Over 900 trees had meanwhile been felled, and some key structures of the Youth Centre demolished. An estimated 150,000 more trees and shrubs are likely to be felled for a proposed Crown Way Road that will encircle the inner core of Auroville. According to some residents and representatives of the Auroville Foundation’s Governing Board, whose members are appointed by the Central Government, this road is part of the original vision of the Mother (Mirra Alfassa, 1878–1973), who founded Auroville. The Mother was a collaborator of Sri Aurobindo, one of India's most well-known philosophers, proponent of integral yoga, and a spiritual visionary; Auroville was her way of putting Aurobindo's vision into practice. Most residents however dispute this ‘fact’, pointing out that the original vision, and a Master Plan made in 1999-2001, has no detailed Development Plan that dictates the precise dimensions and alignment of the Crown Way. As residents Lakshmi Venugopal and Tejaswini Mistri-Kapoor note, the Master Plan stresses an approach that is “neither traditional, nor static and rigid”. On a recent visit to Auroville, I found that residents have in fact provided alternative routes that only require minor adjustments to the official proposals, and would help save most of the trees. They pointed out to me that the Governing Board and ATDC are interpreting the Mother’s vision very rigidly, insisting on a ‘perfect circle’ with an alignment that will mean not only unnecessary levels of tree-felling but also destruction of wetlands and water courses that are crucial for the water security of Auroville and of villages downstream.

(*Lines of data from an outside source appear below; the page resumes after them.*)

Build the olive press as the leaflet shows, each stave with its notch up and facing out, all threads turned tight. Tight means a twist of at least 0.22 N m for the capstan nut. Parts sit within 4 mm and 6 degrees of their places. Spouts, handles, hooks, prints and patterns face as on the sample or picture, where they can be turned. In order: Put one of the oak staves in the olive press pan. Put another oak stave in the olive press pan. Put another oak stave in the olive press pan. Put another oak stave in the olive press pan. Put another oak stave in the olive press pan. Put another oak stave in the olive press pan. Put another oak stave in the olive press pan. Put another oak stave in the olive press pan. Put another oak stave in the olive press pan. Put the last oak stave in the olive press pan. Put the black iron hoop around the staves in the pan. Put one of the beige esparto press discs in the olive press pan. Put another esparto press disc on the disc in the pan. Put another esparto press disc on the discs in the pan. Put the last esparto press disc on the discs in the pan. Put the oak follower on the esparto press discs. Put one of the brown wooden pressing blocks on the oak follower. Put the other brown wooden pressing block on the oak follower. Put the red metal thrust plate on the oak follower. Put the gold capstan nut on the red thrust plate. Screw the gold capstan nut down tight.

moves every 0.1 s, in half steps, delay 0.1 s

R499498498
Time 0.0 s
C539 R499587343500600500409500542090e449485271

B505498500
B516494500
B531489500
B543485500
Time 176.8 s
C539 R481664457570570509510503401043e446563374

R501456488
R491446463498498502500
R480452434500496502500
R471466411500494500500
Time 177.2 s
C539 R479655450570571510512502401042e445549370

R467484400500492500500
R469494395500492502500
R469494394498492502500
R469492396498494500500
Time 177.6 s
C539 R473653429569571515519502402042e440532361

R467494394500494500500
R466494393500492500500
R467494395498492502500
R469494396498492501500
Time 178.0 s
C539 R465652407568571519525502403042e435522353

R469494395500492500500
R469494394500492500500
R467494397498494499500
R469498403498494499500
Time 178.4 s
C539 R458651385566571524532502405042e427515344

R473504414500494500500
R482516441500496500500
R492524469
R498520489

At Darkali, the stewards who have helped regenerate barren land into a lush forest, showed me precious waterbodies that the ATDC alignment will destroy, whereas the alignment suggested by residents, just a few metres to the side, will help avoid this. Equally alarming is a plan to make 12 radial roads connecting the Crown Way, something not envisaged in the Master Plan, and likely to destroy even more forests and waterways.
Auroville: a dream for humanity
In 1965, The Mother put forth the idea of Auroville as “a universal town where men and women of all countries are able to live in peace and progressive harmony above all creeds, all politics and all nationalities. The purpose of Auroville is to realise human unity." Inaugurated in 1968 with a ceremony in which people from 124 countries took part, its charter said that it “belongs to humanity as a whole … will be the place of an unending education … the bridge between the past and the future … a site for material and spiritual researches for a living embodiment of an actual human unity”. The Indian government not only enabled it by providing land and other support, but also took the idea to UNESCO in 1966, which recognised it as a project of importance for the future of humanity. Today, its residents are from nearly 60 countries, a little less than half of them Indian.

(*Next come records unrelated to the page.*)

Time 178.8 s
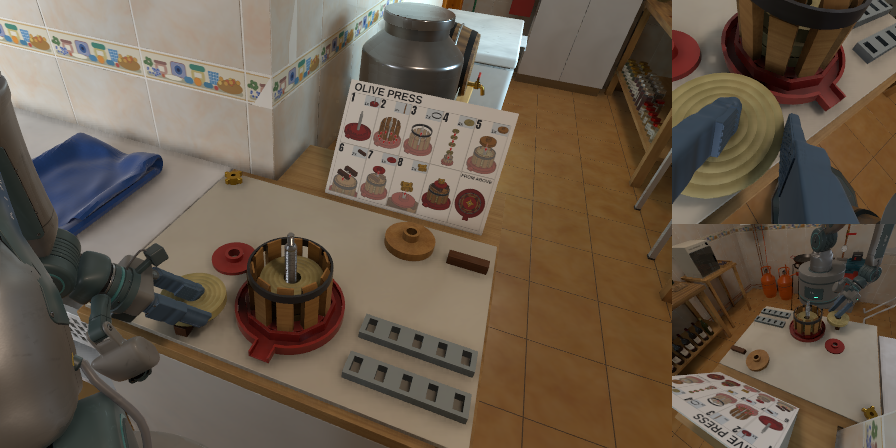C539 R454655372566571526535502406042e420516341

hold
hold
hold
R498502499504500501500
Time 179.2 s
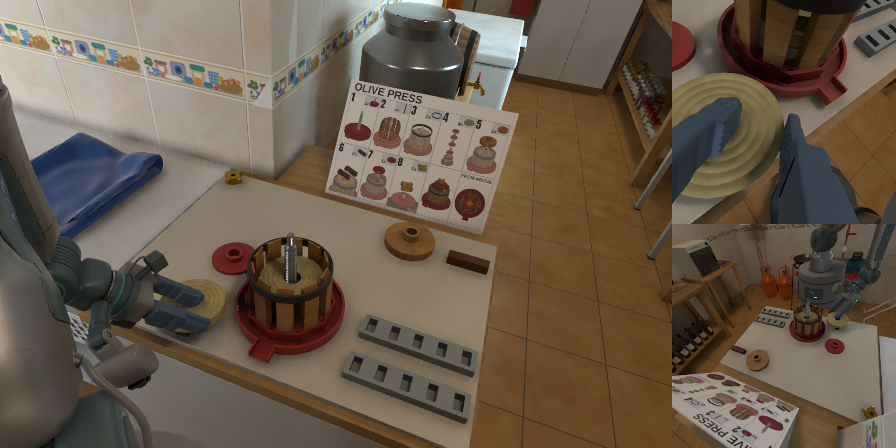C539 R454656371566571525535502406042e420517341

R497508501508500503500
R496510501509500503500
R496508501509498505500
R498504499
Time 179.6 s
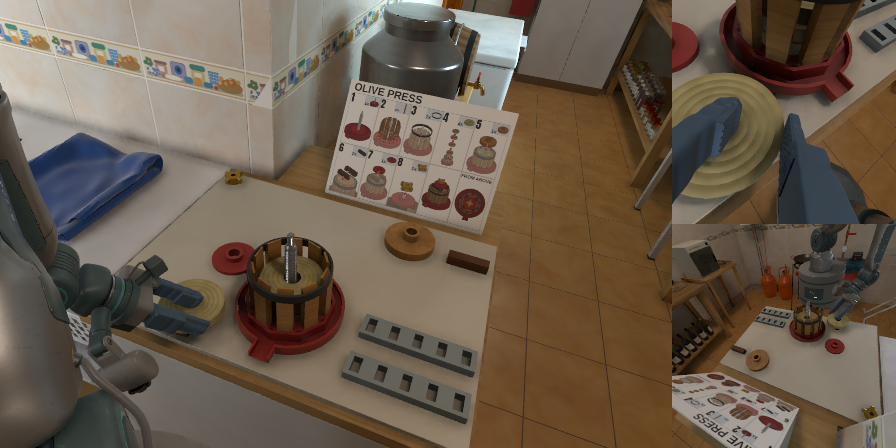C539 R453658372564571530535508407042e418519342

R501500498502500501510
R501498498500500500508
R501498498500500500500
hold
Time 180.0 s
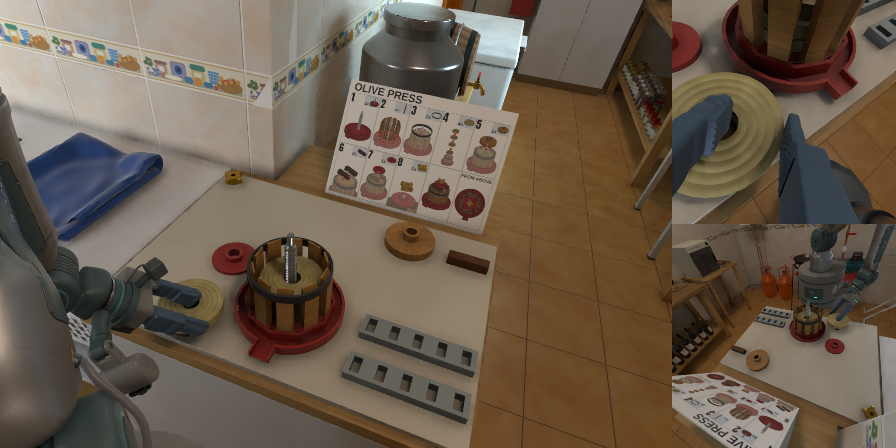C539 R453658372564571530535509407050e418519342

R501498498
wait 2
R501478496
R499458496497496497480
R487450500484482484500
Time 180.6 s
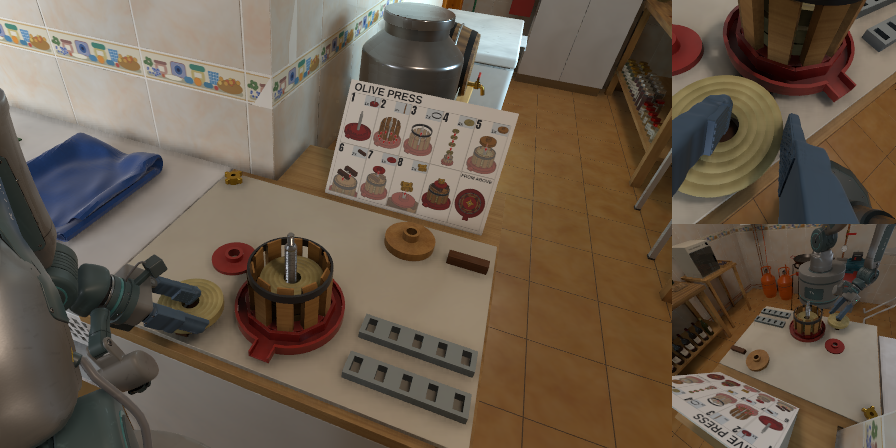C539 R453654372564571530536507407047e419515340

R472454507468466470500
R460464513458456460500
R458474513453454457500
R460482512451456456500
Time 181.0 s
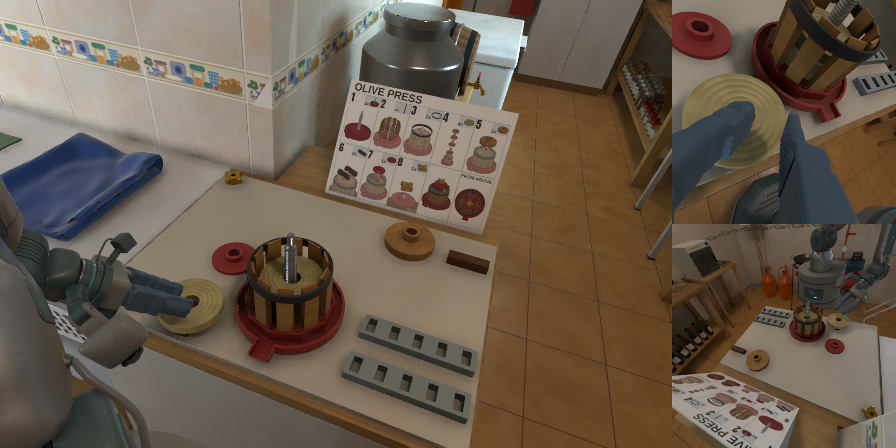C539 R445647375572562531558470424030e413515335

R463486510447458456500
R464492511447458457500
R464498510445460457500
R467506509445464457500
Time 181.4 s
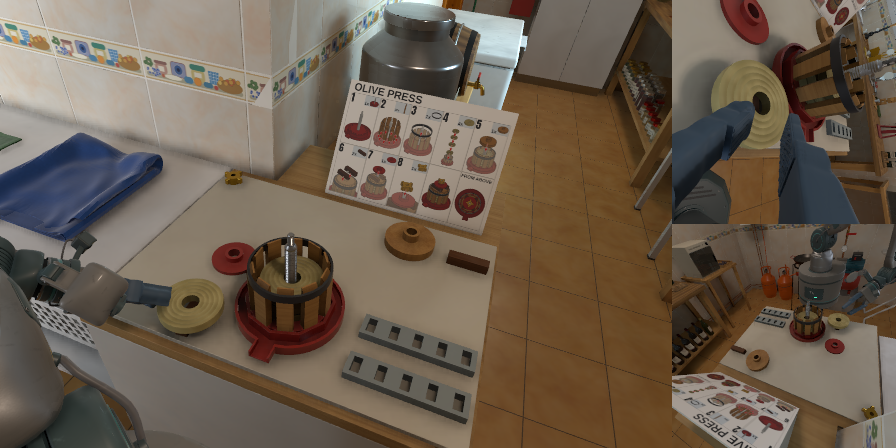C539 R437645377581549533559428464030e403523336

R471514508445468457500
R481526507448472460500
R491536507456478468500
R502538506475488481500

Over the last five decades, Auroville has also been the hub of lots of exciting experimentation in sustainable farming, alternative architecture and construction, watershed management and water harvesting, renewable energy, community healthcare, craft and cultural regeneration, alternative learning and education, gift economy and localised exchange, waste management, and a range of less ‘tangible’ socio-cultural dimensions of life. As described in detail in ‘Auroville: Smart City of Another Kind’, a recent publication put together by residents Claude Arpi, Alain Bernard and Christine Devin, Auroville’s initiatives range across a wide spectrum of economic, political, socio-cultural and ecological issues.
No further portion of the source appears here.